How to remove using XPath?

J

JRazor2015-03-21 19:02:56

Python

JRazor, 2015-03-21 19:02:56

Hello.
There was a question on Xpath. There is this code:

<span class="less-review">I visited this clinic as my wisdom tooth is growing horizontally resulting in bleeding gums,the doctor examined and said the tooth has to go out 
<br/>it might result in the surrounding teeth&#039;s going bad  she explained 
<br/>everything in very layman terms as to why we would extracting it 
<br/>have made reservations with them to get the tooth extracted,overall a  nice experience, 
<br/>
<br/></span>

When parsing, I want to remove these tags and parse the entire comment into one line without resorting to crutches, such as parsing child elements and then combining them.

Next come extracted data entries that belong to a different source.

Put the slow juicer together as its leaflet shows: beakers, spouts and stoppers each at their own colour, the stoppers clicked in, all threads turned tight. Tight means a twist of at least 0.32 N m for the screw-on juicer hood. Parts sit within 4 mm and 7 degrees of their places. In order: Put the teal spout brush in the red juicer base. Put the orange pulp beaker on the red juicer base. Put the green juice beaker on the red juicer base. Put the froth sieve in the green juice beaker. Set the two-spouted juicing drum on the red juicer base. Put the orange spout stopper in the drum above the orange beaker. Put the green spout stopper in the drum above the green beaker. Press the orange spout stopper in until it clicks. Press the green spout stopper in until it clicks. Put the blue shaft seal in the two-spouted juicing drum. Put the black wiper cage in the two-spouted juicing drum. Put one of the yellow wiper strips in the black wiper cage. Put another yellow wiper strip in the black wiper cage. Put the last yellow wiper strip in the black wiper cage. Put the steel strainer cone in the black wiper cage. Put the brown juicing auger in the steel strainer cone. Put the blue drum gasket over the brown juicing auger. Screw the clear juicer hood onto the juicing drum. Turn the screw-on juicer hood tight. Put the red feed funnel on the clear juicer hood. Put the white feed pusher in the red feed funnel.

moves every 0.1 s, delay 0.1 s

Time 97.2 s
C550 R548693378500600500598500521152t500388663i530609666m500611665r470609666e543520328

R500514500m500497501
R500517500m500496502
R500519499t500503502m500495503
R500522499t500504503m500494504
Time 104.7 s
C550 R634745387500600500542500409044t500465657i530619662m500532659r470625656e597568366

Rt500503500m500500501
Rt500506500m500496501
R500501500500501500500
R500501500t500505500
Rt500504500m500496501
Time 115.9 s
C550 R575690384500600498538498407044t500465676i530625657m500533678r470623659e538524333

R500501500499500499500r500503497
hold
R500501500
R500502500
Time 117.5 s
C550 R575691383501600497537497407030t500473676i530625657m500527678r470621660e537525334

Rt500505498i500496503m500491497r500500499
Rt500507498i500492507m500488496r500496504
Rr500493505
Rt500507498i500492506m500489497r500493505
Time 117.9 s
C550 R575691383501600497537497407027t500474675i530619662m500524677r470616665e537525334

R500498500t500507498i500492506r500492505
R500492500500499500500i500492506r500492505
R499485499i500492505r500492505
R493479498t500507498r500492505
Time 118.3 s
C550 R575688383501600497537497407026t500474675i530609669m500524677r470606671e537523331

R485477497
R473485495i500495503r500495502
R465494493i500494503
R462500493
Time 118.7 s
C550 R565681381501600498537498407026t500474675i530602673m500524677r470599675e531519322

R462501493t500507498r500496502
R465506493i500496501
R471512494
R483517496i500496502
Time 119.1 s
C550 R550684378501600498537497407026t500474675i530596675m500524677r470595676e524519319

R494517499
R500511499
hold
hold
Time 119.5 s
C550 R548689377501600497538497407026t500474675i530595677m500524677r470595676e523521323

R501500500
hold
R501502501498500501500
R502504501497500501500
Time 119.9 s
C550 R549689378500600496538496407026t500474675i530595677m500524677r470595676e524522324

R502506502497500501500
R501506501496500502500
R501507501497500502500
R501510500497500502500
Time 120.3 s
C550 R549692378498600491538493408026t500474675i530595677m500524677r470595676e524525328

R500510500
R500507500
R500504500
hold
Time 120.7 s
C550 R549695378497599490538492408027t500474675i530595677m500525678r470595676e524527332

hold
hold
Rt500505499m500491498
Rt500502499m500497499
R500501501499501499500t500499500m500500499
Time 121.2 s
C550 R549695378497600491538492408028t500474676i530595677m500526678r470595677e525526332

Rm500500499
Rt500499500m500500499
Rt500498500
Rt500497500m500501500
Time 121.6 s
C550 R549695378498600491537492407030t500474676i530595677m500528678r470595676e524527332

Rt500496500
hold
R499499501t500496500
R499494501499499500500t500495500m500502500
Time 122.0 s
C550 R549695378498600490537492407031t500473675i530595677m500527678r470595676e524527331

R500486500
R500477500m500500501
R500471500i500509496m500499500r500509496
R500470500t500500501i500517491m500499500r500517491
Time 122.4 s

Can I do it in terms of XPath?
Thank you very much in advance

Reply

Answer the question

In order to leave comments, you need to log in

5 answer(s)

A

Andrey K, 2015-03-21
@mututunus

''.join(html.xpath('/span/text()'))

I

Igor Nikolaev, 2015-03-22
@nightvich

hxs = HtmlXPathSelector(response)
data = hxs.xpath('/span/text()').extract()

M

mukizu, 2015-03-26
@mukizu

I think you need to dig towards the normalize-space () function: stackoverflow.com/questions/11007527/xpath-to-get-...

I

Ilya, 2015-03-26
@glebovgin

Wouldn't it work similar to php?

$query = $xpath->query('//span[@class="less-review"]');
$query->item(0)->nodeValue; // тут уже чистый текст без лишних тегов.

M

MrCarlione, 2015-05-21
@MrCarlione

I can't check, but I think it's necessary to take the parent tag for the block you specified and apply the text() function. For example, if the genus div tag, then the expression will take the form "//div/text()". The entire text of the block without tags should get into the variable.